Branches: control flow
The CPU executes instructions sequentially unless a branch changes the flow:
| Instruction | Meaning | Used for |
|---|---|---|
b label | Unconditional jump | else blocks, loop back-edges |
b.eq label | Branch if equal | After cmp, for == |
b.ne label | Branch if not equal | For != |
b.lt label | Branch if less than | For < |
b.gt label | Branch if greater than | For > |
b.le label | Branch if less or equal | For <= |
b.ge label | Branch if greater or equal | For >= |
b.lo label | Branch if lower (unsigned) | Heap / pointer lower-bound checks |
b.hs label | Branch if higher or same (unsigned) | Heap / pointer upper-bound checks |
b.hi label | Branch if higher (unsigned) | Unsigned range checks |
b.ls label | Branch if lower or same (unsigned) | Unsigned range checks |
b.cs label | Branch if carry set | Flag-setting arithmetic and unsigned carry checks |
cbz x0, label | Branch if x0 is zero | if conditions (falsy check) |
cbnz x0, label | Branch if x0 is not zero | Loop conditions |
tbnz x0, #bit, label | Test bit and branch if non-zero | Runtime flag/tag checks |
bl label | Branch with link (function call) | Saves return address in x30 |
blr xN | Branch with link to register (indirect call) | Call function at address in register (used for closures) |
br xN | Branch to register | Tail jumps / runtime dispatch without saving a return address |
brk #0 | Breakpoint trap | Runtime guard failures and hard traps |
ret | Return from function | Jumps to address in x30 |
How an if becomes assembly
if ($x > 0) {
echo "positive";
}becomes (simplified):
ldr x0, [x29, #-8] ; load $x
cmp x0, #0 ; compare $x with 0
b.le _end_if_1 ; if $x <= 0, skip the body
; ... emit "positive" ...
_end_if_1:For local stack slots, elephc usually emits ldur / stur (or computes the address with sub first) rather than raw ldr / str with negative immediates. The simplified examples in this page focus on the control-flow shape rather than the exact helper sequence.

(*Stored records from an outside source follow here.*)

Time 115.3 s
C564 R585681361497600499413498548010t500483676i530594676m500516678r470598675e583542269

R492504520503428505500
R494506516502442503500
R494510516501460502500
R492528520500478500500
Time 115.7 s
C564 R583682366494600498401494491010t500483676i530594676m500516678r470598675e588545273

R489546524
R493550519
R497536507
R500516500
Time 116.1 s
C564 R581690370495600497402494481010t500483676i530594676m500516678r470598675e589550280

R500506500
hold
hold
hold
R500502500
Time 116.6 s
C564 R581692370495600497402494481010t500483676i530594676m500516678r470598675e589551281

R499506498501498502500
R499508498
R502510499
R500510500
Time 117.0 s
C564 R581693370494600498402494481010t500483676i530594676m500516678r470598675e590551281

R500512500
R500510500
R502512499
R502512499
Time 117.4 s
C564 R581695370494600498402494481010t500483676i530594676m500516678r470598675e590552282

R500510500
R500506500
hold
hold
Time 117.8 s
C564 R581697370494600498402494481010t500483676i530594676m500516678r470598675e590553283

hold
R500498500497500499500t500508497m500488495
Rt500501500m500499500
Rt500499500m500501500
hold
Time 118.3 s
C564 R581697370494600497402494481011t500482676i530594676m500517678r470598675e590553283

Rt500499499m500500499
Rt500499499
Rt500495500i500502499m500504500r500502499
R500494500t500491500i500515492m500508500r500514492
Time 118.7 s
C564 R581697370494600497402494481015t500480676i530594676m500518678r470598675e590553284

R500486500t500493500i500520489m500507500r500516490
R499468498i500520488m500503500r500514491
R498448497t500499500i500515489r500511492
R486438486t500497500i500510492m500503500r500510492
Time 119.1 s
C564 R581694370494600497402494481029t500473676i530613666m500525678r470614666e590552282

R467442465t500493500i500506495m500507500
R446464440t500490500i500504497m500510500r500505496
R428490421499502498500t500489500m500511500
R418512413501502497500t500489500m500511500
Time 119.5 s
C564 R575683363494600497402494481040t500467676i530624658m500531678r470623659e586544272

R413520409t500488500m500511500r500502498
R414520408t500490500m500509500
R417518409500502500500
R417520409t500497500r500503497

See ARM64 Instruction Reference for every instruction elephc uses, and The Code Generator for how each PHP construct maps to assembly.
Labels: named positions
Labels are names for positions in the code. They don’t generate instructions — they just mark addresses that branches can jump to:
_while_1: ; ← this is a label
ldr x0, [x29, #-8]
cmp x0, #10
b.ge _end_while_1 ; jump forward to end
; ... loop body ...
b _while_1 ; jump back to start
_end_while_1: ; ← another labelIn elephc, labels are generated with a global counter to avoid collisions: _while_1, _while_2, _if_3, etc. See The Code Generator for how Context::next_label() works.
Data section: constants
The assembly output has two sections:
.text— executable code (instructions).data— read-only data (string literals, float constants)
.data
_str_0: .ascii "Hello, world!\n" ; 14 bytes
_float_0: .quad 0x400921FB54442D18 ; 3.14159... stored as raw bits
.text
; ... code that references _str_0 and _float_0 ...String literals are embedded directly in the binary. To use them, you load their address with adrp + add (see ARM64 Instruction Reference).